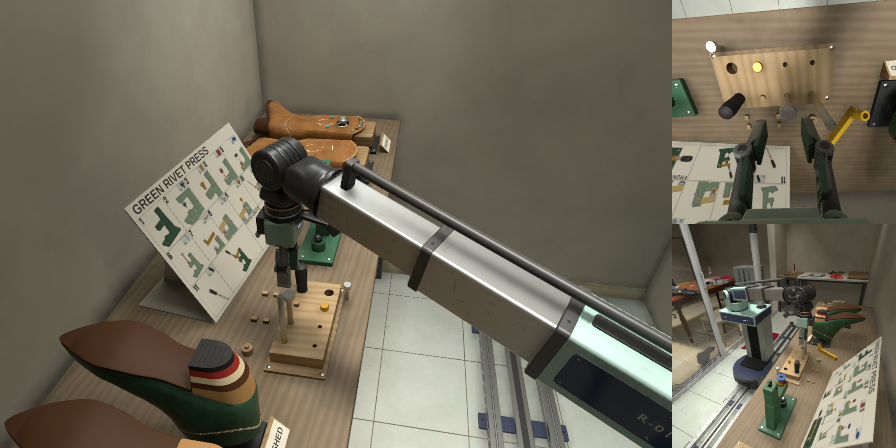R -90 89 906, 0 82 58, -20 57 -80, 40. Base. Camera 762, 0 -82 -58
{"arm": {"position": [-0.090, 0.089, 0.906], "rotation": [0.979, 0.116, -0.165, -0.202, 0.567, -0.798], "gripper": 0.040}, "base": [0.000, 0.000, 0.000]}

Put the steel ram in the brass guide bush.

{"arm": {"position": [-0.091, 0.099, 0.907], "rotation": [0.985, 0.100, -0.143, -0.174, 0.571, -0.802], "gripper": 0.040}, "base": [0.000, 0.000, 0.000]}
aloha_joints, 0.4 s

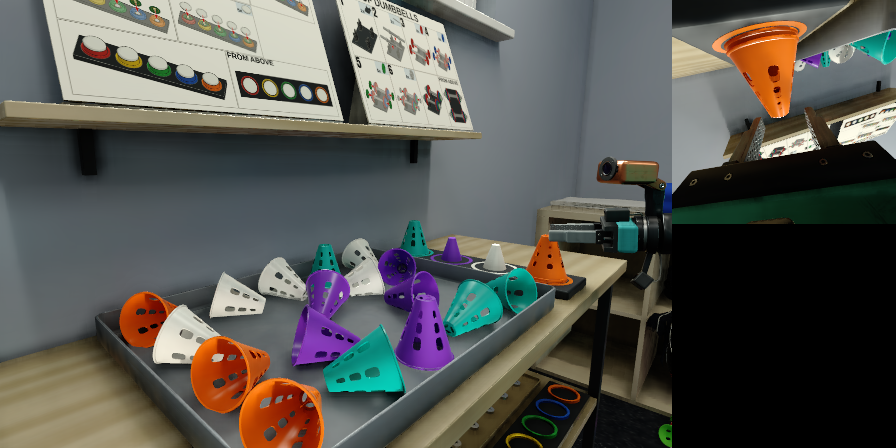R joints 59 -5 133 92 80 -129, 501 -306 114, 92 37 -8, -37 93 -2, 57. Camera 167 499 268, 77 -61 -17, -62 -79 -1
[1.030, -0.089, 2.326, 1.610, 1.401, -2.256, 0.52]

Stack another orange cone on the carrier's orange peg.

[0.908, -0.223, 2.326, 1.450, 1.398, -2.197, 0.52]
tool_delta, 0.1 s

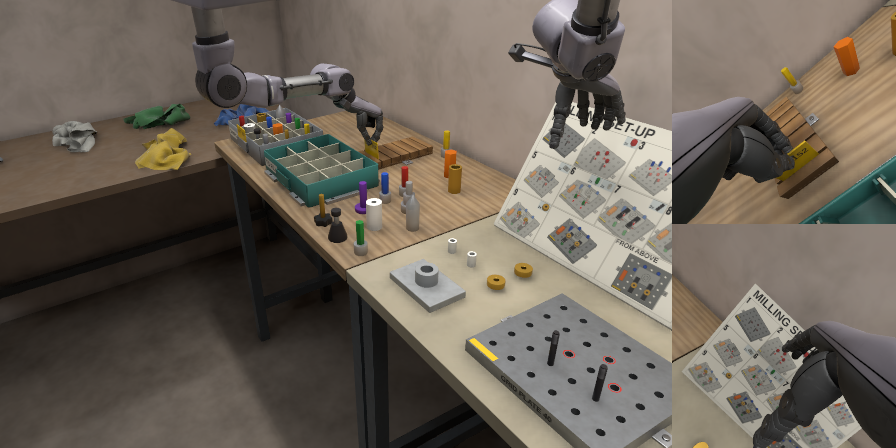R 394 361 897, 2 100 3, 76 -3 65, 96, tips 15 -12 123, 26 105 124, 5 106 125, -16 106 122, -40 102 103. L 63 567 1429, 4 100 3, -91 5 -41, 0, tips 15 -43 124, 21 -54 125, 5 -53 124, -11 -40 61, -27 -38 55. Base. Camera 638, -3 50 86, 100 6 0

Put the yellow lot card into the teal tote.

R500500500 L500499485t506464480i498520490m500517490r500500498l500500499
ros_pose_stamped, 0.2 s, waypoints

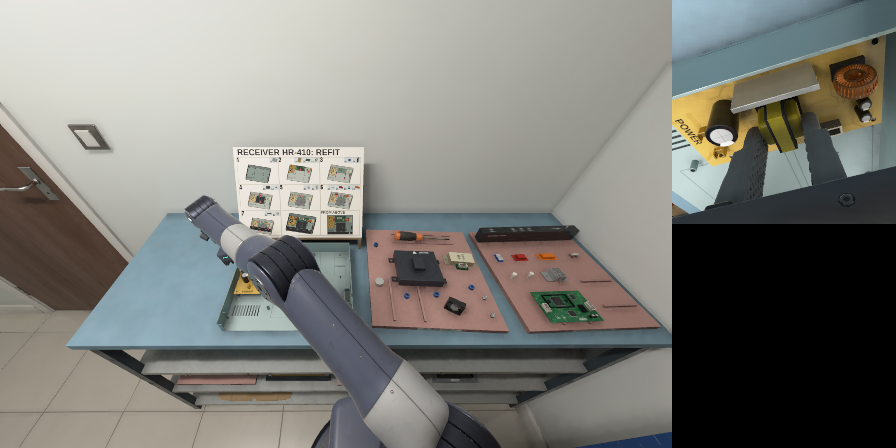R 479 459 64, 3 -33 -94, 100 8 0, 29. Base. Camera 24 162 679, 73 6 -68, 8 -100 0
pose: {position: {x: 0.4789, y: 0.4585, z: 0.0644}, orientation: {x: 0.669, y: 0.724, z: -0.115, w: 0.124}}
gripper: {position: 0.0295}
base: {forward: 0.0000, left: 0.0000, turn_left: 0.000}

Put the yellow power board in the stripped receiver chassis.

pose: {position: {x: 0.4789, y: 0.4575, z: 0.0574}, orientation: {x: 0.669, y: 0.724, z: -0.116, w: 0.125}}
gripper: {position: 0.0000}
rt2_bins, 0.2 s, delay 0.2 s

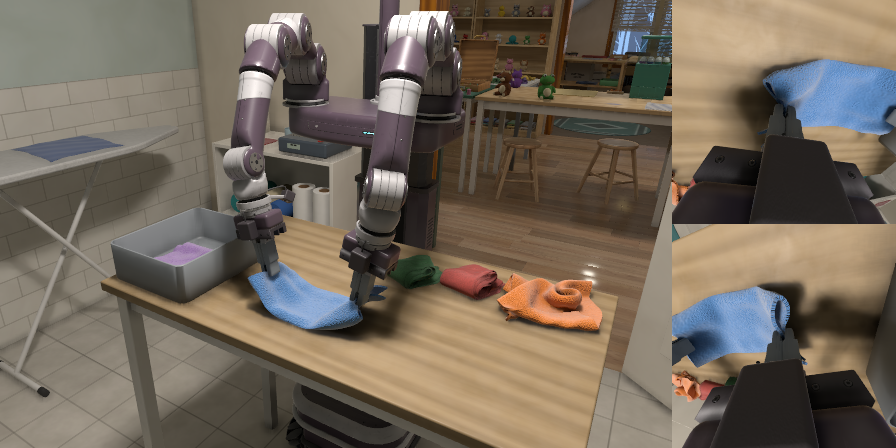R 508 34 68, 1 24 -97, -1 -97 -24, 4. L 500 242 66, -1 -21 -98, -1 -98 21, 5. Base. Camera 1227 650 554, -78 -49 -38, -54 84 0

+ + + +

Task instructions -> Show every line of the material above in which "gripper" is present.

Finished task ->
{"arm": {"position": [-0.090, 0.089, 0.906], "rotation": [0.979, 0.116, -0.165, -0.202, 0.567, -0.798], "gripper": 0.040}, "base": [0.000, 0.000, 0.000]}
{"arm": {"position": [-0.091, 0.099, 0.907], "rotation": [0.985, 0.100, -0.143, -0.174, 0.571, -0.802], "gripper": 0.040}, "base": [0.000, 0.000, 0.000]}
gripper: {position: 0.0295}
gripper: {position: 0.0000}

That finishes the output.